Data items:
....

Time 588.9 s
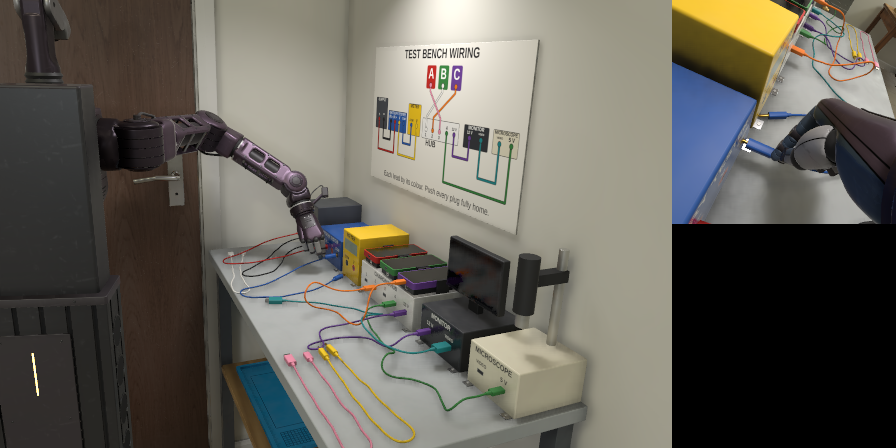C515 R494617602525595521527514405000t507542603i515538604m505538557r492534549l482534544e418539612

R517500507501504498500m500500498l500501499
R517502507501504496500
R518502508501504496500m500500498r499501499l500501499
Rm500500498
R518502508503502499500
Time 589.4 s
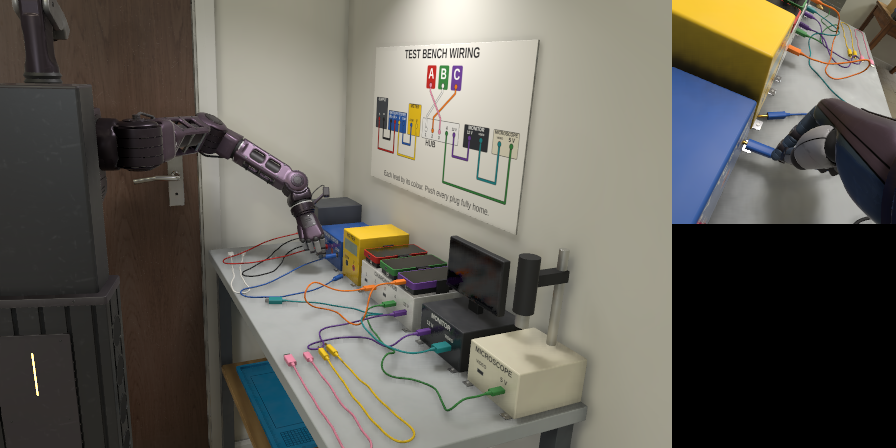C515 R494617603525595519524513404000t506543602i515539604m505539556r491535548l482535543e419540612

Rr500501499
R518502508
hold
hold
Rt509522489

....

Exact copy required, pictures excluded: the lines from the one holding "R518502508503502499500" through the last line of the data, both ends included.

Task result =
R518502508503502499500
Time 589.4 s
C515 R494617603525595519524513404000t506543602i515539604m505539556r491535548l482535543e419540612

Rr500501499
R518502508
hold
hold
Rt509522489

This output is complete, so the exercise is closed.